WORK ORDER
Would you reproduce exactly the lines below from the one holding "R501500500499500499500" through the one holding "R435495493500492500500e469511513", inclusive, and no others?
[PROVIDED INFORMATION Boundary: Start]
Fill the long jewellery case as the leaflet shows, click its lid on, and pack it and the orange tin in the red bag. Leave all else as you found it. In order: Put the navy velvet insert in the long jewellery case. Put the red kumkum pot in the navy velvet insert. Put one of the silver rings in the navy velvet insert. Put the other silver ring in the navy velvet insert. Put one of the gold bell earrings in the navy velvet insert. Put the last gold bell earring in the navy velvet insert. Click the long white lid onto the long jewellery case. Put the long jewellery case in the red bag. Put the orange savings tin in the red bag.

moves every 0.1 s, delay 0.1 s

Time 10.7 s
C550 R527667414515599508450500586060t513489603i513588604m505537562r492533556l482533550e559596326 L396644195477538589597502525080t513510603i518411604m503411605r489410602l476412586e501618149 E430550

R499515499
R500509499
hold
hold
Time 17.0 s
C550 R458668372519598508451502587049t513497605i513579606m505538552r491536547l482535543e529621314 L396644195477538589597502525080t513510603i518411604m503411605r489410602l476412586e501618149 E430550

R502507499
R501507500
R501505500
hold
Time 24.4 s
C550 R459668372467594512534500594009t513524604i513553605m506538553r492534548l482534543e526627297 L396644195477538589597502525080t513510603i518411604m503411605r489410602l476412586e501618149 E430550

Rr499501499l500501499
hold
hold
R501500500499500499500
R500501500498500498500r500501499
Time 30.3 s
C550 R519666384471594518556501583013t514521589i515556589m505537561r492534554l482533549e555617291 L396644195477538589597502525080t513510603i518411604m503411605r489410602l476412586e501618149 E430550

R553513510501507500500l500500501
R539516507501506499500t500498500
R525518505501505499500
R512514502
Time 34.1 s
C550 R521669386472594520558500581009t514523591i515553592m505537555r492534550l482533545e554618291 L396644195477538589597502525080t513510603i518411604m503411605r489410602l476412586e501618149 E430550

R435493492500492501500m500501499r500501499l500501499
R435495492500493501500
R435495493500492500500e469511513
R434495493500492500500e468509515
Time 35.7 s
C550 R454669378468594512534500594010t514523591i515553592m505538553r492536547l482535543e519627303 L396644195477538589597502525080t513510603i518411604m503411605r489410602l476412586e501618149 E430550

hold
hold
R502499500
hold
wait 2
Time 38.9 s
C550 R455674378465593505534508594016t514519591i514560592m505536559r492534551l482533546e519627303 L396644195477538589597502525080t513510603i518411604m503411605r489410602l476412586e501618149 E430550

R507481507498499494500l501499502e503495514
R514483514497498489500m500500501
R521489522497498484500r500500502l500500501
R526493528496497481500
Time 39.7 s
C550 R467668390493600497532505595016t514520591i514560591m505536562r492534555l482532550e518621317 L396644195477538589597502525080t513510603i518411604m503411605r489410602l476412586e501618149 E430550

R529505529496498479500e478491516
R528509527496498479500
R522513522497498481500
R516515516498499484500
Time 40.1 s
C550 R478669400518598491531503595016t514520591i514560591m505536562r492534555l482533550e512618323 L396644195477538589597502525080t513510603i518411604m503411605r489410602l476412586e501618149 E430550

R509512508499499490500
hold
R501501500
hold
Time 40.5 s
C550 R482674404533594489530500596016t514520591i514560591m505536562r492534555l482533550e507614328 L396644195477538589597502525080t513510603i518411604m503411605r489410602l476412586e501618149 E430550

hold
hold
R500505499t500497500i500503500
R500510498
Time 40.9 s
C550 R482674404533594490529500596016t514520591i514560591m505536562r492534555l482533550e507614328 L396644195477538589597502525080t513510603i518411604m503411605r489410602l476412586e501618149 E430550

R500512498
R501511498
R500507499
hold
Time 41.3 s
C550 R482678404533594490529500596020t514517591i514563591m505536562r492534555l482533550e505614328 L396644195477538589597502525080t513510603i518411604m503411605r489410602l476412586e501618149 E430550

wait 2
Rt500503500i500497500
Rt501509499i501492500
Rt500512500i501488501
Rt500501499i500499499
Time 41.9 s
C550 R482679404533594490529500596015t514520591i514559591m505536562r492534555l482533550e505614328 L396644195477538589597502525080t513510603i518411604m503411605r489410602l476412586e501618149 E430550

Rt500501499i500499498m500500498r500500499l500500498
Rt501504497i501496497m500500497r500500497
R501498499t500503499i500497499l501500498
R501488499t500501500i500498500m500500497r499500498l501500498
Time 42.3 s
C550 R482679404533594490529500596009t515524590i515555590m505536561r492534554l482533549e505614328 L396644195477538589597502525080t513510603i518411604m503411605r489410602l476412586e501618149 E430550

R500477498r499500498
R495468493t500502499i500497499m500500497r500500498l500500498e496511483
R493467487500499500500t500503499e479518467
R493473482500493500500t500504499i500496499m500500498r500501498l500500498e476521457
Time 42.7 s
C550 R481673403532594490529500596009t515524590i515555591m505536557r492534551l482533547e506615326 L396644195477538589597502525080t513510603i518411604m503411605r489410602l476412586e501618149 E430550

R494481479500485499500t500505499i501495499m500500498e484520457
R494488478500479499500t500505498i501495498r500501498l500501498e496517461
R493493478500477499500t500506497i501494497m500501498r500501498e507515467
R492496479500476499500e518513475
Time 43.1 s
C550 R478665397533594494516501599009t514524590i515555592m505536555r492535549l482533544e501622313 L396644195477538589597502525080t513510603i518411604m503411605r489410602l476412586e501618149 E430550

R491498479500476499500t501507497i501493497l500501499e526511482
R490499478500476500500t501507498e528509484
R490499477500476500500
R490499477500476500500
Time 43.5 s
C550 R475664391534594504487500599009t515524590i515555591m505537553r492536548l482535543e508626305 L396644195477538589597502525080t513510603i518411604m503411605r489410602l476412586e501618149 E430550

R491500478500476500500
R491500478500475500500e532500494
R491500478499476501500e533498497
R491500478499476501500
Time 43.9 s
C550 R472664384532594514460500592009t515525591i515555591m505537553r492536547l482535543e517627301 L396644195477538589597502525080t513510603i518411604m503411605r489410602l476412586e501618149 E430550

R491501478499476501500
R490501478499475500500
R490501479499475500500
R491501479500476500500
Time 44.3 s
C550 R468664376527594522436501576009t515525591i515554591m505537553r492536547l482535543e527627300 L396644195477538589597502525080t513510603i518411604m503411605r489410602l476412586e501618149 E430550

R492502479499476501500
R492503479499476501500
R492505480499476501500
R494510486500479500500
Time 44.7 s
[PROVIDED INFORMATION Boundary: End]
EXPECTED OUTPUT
R501500500499500499500
R500501500498500498500r500501499
Time 30.3 s
C550 R519666384471594518556501583013t514521589i515556589m505537561r492534554l482533549e555617291 L396644195477538589597502525080t513510603i518411604m503411605r489410602l476412586e501618149 E430550

R553513510501507500500l500500501
R539516507501506499500t500498500
R525518505501505499500
R512514502
Time 34.1 s
C550 R521669386472594520558500581009t514523591i515553592m505537555r492534550l482533545e554618291 L396644195477538589597502525080t513510603i518411604m503411605r489410602l476412586e501618149 E430550

R435493492500492501500m500501499r500501499l500501499
R435495492500493501500
R435495493500492500500e469511513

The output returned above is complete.